There was a clear case for the Reserve Bank of India (RBI) to make a few more moves against resurgent inflation in its monetary policy for 2008-09. Rising prices seem to have fed inflationary expectations, though there is admittedly no way of knowing for sure in India. These expectations could lead to demands for higher wages in the future as people try to protect their real earnings from the ravages of inflation. And that, in turn, may start an inflationary spiral that could conceivably harm long-term economic growth. Getting the inflation rate down to 5% (if not lower) is clearly top priority.
Illustration: Jayachandran / Mint
The central bank had already decided on 17 April on a two-step increase in the cash reserve ratio (CRR), which is the proportion of bank deposits that have to be compulsorily placed with RBI.
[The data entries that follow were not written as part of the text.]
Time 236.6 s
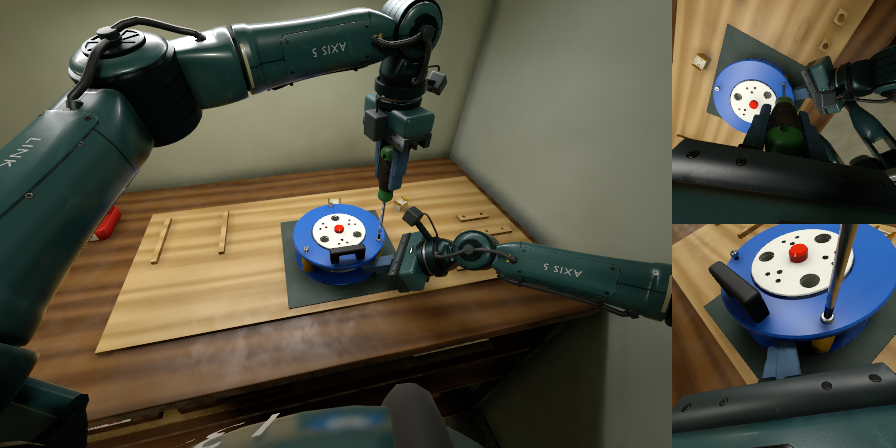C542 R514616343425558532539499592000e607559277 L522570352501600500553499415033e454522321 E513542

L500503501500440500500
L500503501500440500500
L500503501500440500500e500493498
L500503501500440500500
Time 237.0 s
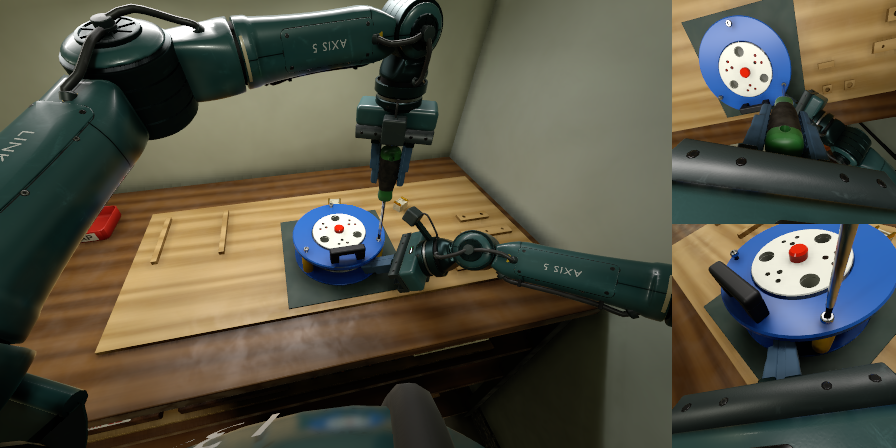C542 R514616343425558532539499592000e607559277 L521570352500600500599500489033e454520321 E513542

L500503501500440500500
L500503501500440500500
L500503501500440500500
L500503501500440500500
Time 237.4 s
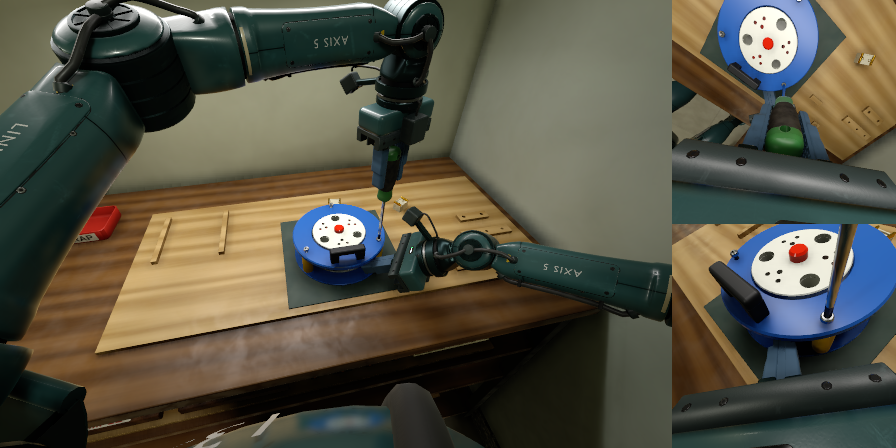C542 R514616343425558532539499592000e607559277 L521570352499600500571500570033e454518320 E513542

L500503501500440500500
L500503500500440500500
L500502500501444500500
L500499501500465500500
Governor Y.V. Reddy announced on Tuesday that there will be a further 25 basis points jump in CRR. This will both restrict the ability of banks to lend and eat into their margins. The result could be higher interest rates for business and consumer loans and, hence, the demand for them.
Of course, lower credit growth and higher interest rates are not the only tools likely to be used in the fight against inflation. The government could continue to back this up with export restrictions and lower duties on imports. Another small appreciation of the rupee is not unlikely, though this is something where RBI will not reveal its hand in advance.
In this particular policy statement, the declarations of future intent are as important as the immediate changes in CRR. While there are the mandatory statements about supporting growth, maintaining financial stability and promoting financial inclusion, the main thrust of the typically long policy statement (79 pages, for the record) is on the problem of rising inflation.
One of the several criticisms against RBI is that it lacks clarity of purpose because it tries to shoot at too many moving targets at once. In its recent draft report, the Raghuram Rajan Committee on Financial Sector Reform has suggested that RBI should follow many other central banks and embrace inflation targeting as its primary goal. It is very unlikely that RBI is about to abandon its multiple goals and enshrine inflation control as its primary dharma.
But, for the moment, it does seem that inflation control has become its main concern — and with good reason.